3.2. Optical Characterization of Aqueous L-cys-CdSe and L-cys-CdSe/ZnS QDs

An overlay of the emission and absorption spectra of core and core/shell QDs is shown in Fig. S1. where a characteristic broad absorption and narrow emission peak are evident. Table 1 compares the optical parameters of the water-soluble core and core-shell QDs.

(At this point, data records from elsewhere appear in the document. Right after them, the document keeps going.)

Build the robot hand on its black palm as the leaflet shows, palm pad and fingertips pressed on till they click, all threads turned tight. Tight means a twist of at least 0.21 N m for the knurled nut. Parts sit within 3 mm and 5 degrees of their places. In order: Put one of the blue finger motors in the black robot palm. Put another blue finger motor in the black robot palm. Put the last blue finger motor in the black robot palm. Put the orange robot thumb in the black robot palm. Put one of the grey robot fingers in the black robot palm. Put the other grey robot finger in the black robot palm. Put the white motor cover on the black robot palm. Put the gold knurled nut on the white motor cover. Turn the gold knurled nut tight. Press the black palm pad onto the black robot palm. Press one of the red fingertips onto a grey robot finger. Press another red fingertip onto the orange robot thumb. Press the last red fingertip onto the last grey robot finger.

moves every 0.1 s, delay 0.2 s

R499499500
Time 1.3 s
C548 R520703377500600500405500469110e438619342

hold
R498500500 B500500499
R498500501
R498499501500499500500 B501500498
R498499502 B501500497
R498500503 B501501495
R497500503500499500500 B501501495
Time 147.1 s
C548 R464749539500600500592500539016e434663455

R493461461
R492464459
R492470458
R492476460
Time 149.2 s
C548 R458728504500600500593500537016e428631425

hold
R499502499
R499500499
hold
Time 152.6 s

Surface passivation with the ZnS shell increased the size of the core-shell QDs, as evident from the red shift. Stokes shift is one of the most important parameters of semiconductor QDs for the elucidation of their optical properties which is known as the red shift of the emission spectra in respect of the absorption spectra.²⁹ Accordingly, the Stokes shift of L-cys-CdSe and L-cys-CdSe/ZnS QDs were determined to be 30 nm and 15 nm, respectively. The significant fluorescence enhancement of CdSe/ZnS QDs is a result of the influence of the larger band gap induced by the ZnS shell which efficiently traps the electrons in the core, and also due to the removal of dangling surface bonds in the QD core upon addition of the shell (Scheme S1).³⁰

The extinction coefficient of L-cys-CdSe and L-cys-CdSe/ZnS QDs were calculated according to a published method.³¹ The concentrations of L-cys-CdSe and L-cys-CdSe/ZnS QDs in Milli-pore water can be therefore calculated from the Beer-Lambert law.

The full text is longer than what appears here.